ちなみにその制服は海水でぐっしょりだったが、着替えさすのもめんどうなのでそのまま寝かせつけている。
「ありがと、往人さん」
「なんでおまえが礼を言うんだ」
「あの人のこと助けてくれたから」
「だから、それでなんでおまえが嬉しそうなんだ」
観鈴はにこにこと上機嫌だ。
「だってわたしも運んでくれたし」
「おまえがあのまま行き倒れて飢え死ににでもなったら後味悪いからな」
「わたし、往人さんのことちゃんとわかってるから」
「……おまえ、もう寝てろ」
「うん」
毛布をすっぽりと頭からかぶった。そんな観鈴を横目に、往人はため息をつきながらズボンの後ろポケットに手をやった。
そこには武器として支給された『天使人形』が入っている。乱暴にひっぱり出して、今度は前のポケットに入っているもうひとつの人形を、見た。

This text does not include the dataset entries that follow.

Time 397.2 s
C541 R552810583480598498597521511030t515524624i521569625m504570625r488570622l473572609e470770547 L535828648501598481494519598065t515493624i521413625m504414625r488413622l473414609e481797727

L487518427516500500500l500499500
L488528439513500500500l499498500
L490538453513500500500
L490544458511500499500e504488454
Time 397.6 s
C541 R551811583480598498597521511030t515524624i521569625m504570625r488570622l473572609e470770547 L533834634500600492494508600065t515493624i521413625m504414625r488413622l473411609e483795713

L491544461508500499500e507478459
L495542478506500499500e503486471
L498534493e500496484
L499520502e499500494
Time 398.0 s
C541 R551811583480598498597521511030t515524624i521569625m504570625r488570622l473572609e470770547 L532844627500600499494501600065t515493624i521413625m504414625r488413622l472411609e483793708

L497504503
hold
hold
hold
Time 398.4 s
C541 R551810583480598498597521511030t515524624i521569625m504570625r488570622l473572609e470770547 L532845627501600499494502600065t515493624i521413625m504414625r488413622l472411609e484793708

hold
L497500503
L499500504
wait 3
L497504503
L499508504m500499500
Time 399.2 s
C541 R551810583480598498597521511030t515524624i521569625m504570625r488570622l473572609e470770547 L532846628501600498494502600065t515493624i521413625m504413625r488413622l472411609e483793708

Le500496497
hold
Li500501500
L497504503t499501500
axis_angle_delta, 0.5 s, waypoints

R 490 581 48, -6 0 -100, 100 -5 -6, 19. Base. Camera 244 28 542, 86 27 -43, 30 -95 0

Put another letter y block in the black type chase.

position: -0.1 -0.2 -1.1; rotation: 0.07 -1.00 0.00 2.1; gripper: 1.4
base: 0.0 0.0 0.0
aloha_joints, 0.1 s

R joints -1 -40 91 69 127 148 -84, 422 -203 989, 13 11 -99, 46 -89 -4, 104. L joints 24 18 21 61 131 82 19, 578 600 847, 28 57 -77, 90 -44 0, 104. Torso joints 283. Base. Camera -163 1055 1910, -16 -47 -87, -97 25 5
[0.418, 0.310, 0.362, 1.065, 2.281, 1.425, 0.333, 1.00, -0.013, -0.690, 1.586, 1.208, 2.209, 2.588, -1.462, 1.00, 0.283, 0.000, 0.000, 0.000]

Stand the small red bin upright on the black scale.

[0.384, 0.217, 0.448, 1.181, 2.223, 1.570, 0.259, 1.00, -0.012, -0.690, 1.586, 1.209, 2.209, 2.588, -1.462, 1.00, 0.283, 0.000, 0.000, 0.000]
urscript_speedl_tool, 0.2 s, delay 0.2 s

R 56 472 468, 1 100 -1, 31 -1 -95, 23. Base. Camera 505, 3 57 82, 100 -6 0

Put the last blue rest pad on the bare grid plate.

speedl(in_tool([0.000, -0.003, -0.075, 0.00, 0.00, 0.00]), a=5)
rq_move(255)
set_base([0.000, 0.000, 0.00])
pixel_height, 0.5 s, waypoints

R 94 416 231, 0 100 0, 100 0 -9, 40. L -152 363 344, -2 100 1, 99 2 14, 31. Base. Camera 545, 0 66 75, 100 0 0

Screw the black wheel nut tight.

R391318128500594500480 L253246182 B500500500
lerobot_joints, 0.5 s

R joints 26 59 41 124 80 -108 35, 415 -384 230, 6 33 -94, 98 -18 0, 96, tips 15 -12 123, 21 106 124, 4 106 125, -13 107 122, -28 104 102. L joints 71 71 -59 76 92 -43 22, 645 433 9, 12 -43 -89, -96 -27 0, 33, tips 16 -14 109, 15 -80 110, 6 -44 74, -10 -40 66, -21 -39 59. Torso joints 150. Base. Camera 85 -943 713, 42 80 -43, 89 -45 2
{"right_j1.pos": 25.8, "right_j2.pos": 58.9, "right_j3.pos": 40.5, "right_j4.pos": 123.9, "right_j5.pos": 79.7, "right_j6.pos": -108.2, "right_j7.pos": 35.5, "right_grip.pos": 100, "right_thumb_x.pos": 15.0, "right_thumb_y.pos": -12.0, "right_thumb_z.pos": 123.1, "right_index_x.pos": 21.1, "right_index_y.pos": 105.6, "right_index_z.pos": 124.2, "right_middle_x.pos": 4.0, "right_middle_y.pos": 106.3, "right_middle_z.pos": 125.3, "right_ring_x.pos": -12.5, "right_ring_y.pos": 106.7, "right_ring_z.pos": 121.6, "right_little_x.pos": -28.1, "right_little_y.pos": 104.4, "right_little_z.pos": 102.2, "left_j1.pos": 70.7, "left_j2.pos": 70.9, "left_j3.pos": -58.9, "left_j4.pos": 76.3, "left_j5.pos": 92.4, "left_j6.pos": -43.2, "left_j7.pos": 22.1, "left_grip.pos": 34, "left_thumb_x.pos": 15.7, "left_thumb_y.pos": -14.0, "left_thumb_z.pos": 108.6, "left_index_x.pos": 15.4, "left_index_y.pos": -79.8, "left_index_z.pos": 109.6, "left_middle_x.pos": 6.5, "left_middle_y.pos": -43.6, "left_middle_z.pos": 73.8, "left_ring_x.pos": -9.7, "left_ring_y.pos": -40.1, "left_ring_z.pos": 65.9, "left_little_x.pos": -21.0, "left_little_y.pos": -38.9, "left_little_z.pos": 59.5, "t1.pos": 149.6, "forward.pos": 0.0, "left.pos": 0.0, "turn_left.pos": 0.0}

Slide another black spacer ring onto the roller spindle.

『古ぼけた人形』――これは支給されたものとは違う、母から受け継いだ人形だ。
どうも最近、俺はこのふたつの人形をなにかと手にしている気がする。
こういったとき、手持ち無沙汰になったときに、なんというか、いやに気になるというか。こうやって人形を手に持っていたいという気になるというか。
……別に人形鑑賞が趣味ってわけじゃないぞ、俺は。
ただ、なにかこのふたつの人形に、惹かれでもしているような感じ。
といっても人形を弄んでいるだけじゃ時間の浪費と変わらないので、とりあえずふたつの人形を見比べて、どちらで芸をしたほうが子供たちに受けるか……などと試行錯誤していると、腹の虫が鳴った。
……飯でも作るかな。
キッチンの戸棚を覗くと、まるで泥棒が入った後のように綺麗さっぱりとしていた。
出てくるものは、埃だけ。
「……はあ」
いつになったら俺はまともな飯が食えるんだろうな……。いいかげん、我慢の限界だった。
「あ、往人さん」
ベッドのところに戻ると、観鈴が体を起こしていた。
「て、おい。おまえ、だいじょうぶなのか?」
「うん。だいじょうぶになった。女の子のおかげで」
「……誰だそれ」
「小っちゃな女の子」
「だから誰なんだ、それは」
観鈴は嬉しいような困ったような、そんな笑みを浮かべて、ベッドの上に座りなおした。
「ご飯、わたしが作ってあげる」
唐突に言ってくる。
「いらん」
「え、でも往人さん、このままだと飢え死にしちゃう」
「そんな簡単に飢え死にするか」
「でも往人さん、いつでも飢え死にっぽいし」
どういう表現だ。
「いくら飢え死にっぽくても、俺はセミっぽい目玉焼きなんか食いたくない」
「……そんなの作らないよ」
「前に作ったろ」
「作ってない作ってない。あれは単なる事故」
「作ったってことだろそれは……」
「じゃ、また作ってあげる〜」
観鈴は床に足をつけて立ち上がろうとする。
「いいって。それにどうせ材料がない」
「え、そうなの?」
「ああ」
観鈴の眉尻が下がる。本当に残念そうな顔。
「とにかく、おまえ、寝てろ」
「……うん」
しぶしぶと、観鈴はベッドにもぐった。
それを確認してから、また往人は人形を手の平でもてあそぶ。
そうすることが自分の仕事であるかのように。